I'm not sure and I'm not going to tell you something I don't know, but this might be something to check out.

One thing I do know is that in integral transforms (like the continuous versions of these transforms like the Fourier Transform), these transforms deal with a standard definition of a particular variable, and if you want to conjugate the actual variable, then you are going to have to make sure that conjugation is applied every-where else down the line.

Now if if you are doing an inversion (which it looks like), it means that if you have done a transform with respect to a conjugated variable, then the inverse must also be done with respect to a conjugated variable and not the non-conjugated variable because if you don't do that, the two are not equivalent.

If you want to prove this yourself, what you should do is start from the forward transform and then look at the inverse and what happens when you use the conjugate for the forward but then disregard for the inverse: if what I'm saying is right, then you should get a contradiction and that will show you mathematically why you need to conjugate your variable.

The easiest way to think about this is that you have your inverse transform say F^(-1) and your normal transform F where F^(-1)(F(z*)) = z* and F^(-1)(F(z)) = z but in the context of functions and not a single variable.

Re: Z-transform of a conjugated sequence ("a straightforward" exercise)

Well, I (very) likely know even (much) less about this (or mathematics in general). But, surely one needn't change (forward) Z-transform definition between inputs, say, $\displaystyle x[n]=\{..., 1-j2, 5+j, ...\}$ and $\displaystyle x^*[n]=\{..., 1+j2, 5-j, ...\}$?

Also, as far as I can tell, there is no *inverse* Z-transform involved.

Chiro, in short: is there anything wrong with **post #3** (and how is it different from the 1st attempt in **post #1**)?

Re: Z-transform of a conjugated sequence ("a straightforward" exercise)

There is an inverse:

Z-transform - Wikipedia, the free encyclopedia

Also look at the wiki and look at the very definition: it means that I said is right. You need to consider what X(z) in comparison to X(z*) where you need to replace z with z*.

So if you are proving results related to z*, you need to look at X(z*) as opposed to X(z) just like there is a difference between X(a) and X(b) for any appropriate a and b.

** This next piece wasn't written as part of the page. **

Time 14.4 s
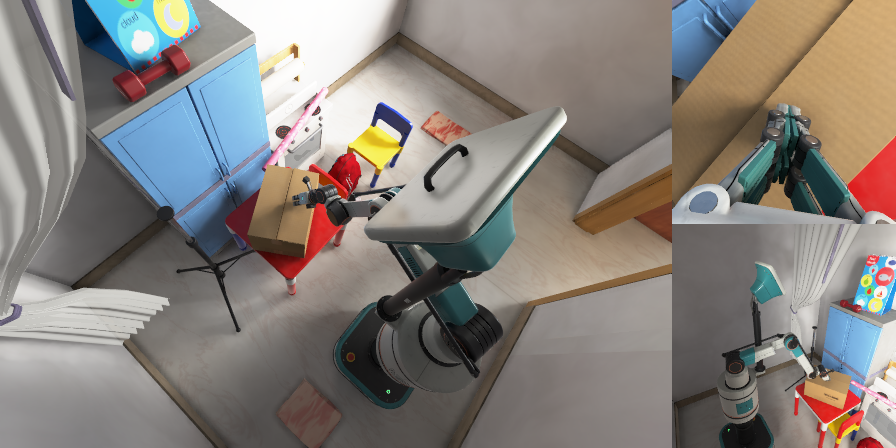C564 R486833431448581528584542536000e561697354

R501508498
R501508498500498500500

Re: Z-transform of a conjugated sequence ("a straightforward" exercise)

Quote:

Originally Posted by

**chiro**

I know that the inverse Z-transform *exists*, but (as far as I can tell) it (or its properties) isn't called for in this problem.

Quote:

Originally Posted by

**chiro** Also look at the wiki and look at the very definition: it means that I said is right. You need to consider what X(z) in comparison to X(z*) where you need to replace z with z*.

I take it you mean definition of a *forward* Z-transform? You're correct: this example from Harvey Mudd (under "Conjugation") proceeds in the manner you suggested (by substituting z with z*). Also, post #3 seems correct, since Wikipedia has the exact same proof under Z-transform properties, complex conjugation.